The Suez Crisis of 1956 was Britain’s twentieth-century nadir, the moment when the once superpower was forced into retreat. In the immortal words of former US Secretary of State Dean Acheson, ‘Britain has lost an empire and not yet found a role.’ But Britain had already found a role.
Oliver Bullough gives a compelling and expert account of Britain as it took up its position at the elbow of the worst people on Earth: the oligarchs, kleptocrats and gangsters. We pride ourselves on values of fair play and the rule of law, but few countries do more to frustrate global anti-corruption efforts. We are now a nation of Jeeveses, Bullough argues, enablers for rich people of considerably less charm than Bertie Wooster. It doesn’t have to be that way.

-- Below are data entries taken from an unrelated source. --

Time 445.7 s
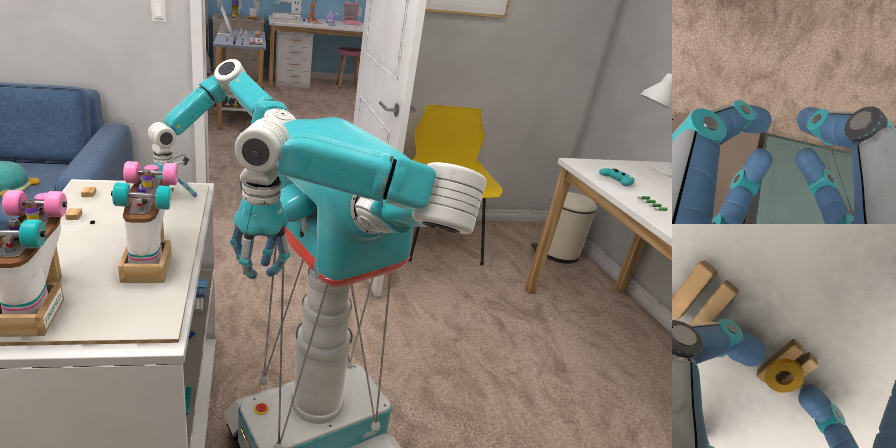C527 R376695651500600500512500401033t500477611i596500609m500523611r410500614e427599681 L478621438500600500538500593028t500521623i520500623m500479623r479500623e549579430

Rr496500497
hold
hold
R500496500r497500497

Bullough joins Bristol Ideas’ Andrew Kelly to discuss kleptocracy tours in London, the concept of ‘butlering’, the consequences of the British Empire and how this shaped the industry of financial services, and together they examine some of the case studies from his new book.
Read the transcript of this conversation
Oliver Bullough’s Butler to the World: How Britain Became the Servant of Tycoons, Tax Dodgers, Kleptocrats and Criminals is published by Profile. Buy a copy from our partners Waterstones.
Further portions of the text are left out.